There is a lot of thought that goes behind taking care of a dog or cat. This is why as a kid, your parent(s) were reluctant to get a pet. Your dog is like your family member, which is why you need to take care of and look after them.
Welcoming a pet into your home is not to be taken lightly, whether it is a cat or any other animal. Today, dogs and cats are considered full-fledged members of the family. You have a pet, or you wish to have one. So, without further ado, let’s dive into this blog and learn some of the things you ought to know about taking care of your pets.

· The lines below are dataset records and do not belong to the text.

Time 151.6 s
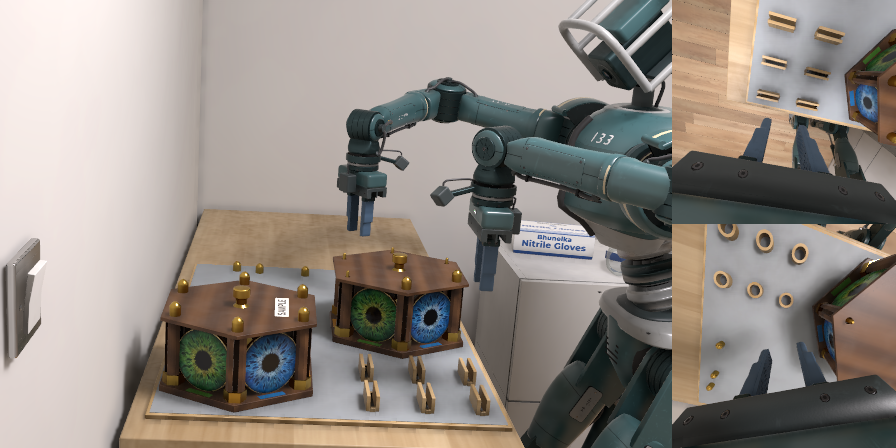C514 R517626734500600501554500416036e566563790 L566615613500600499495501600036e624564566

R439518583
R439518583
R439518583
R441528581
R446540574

1. Meet his physical and mental needs
The needs vary according to each dog. They depend on the age and the state of health but also on the character and the breed. A dog can have the best food in the world, be spoiled with toys and have the latest harness, but he will be unhappy if you don’t consider his needs, which are important for his mental and physical balance.

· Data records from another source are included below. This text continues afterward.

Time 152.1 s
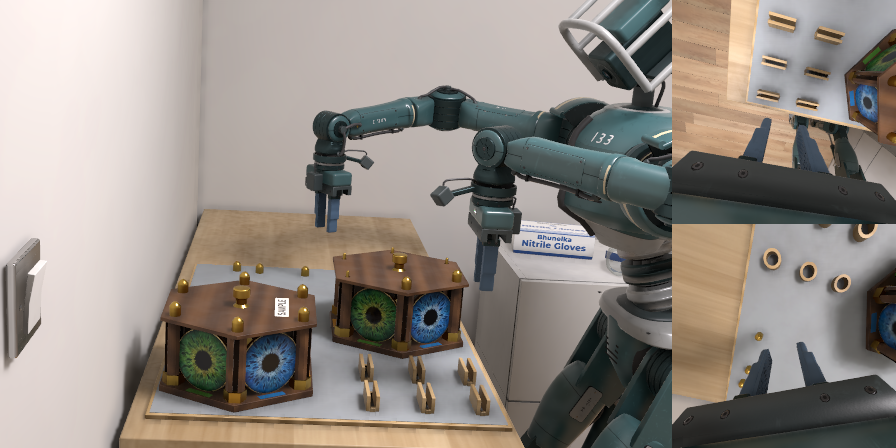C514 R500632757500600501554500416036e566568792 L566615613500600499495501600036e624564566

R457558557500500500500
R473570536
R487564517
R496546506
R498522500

A puppy will not have the same needs as an adult dog, just as a Chihuahua will not have the same needs as a German Shepherd. Taking good care of your dog means knowing it well and being well informed about its aptitudes and requirements. Also, in case of behavioral problems or a recalcitrant dog, you should not hesitate to turn to a professional (dog trainer, behaviorist, etc.)
2. Take care of his diet
The range of dog food available is becoming more and more diversified. Dry or wet food, with or without cereals, is adapted to the age and activity of the dog; the choice is vast.

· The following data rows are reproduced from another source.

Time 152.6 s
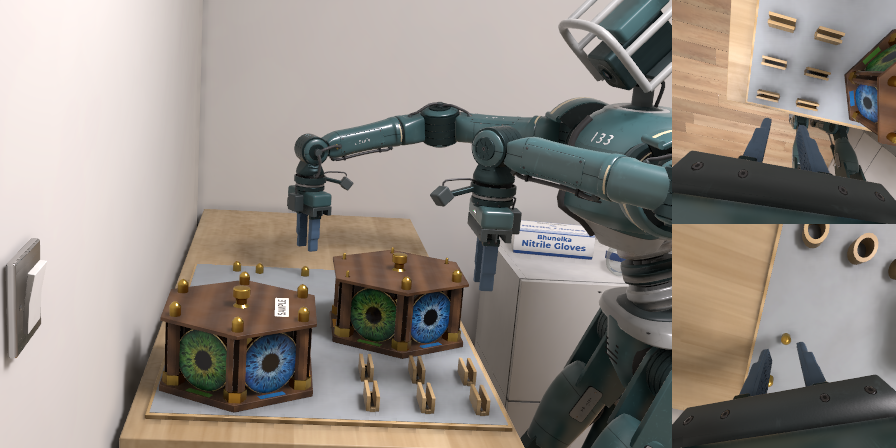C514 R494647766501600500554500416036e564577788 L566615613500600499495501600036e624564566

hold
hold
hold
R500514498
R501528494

There are two principles to keep in mind in order not to get lost in this area: meet the dog’s protein needs, as these are the nutrients that are essential for the proper functioning of his body, and make sure that the food given is suitable for him (well-formed stools, good digestion, etc.). If the qualities and composition convince you of a brand of food, but your dog does not tolerate it well (soft stools, digestive problems, intestinal gas, etc.), it is because it is not suitable.
3. Brush and groom your dog regularly
A dog needs regular care. Brushing once a week allows you to spot any problems: skin abnormalities, coat condition, wounds, parasites, etc. It is better to brush your dog several times a week in the spring and fall because the coat changes and moults. For long and medium-haired breeds, brushing is recommended every other day. A bath with a shampoo adapted to the canine pH every two months is sufficient unless the dog is particularly dirty or has bathed in seawater (sea salt is corrosive to the skin).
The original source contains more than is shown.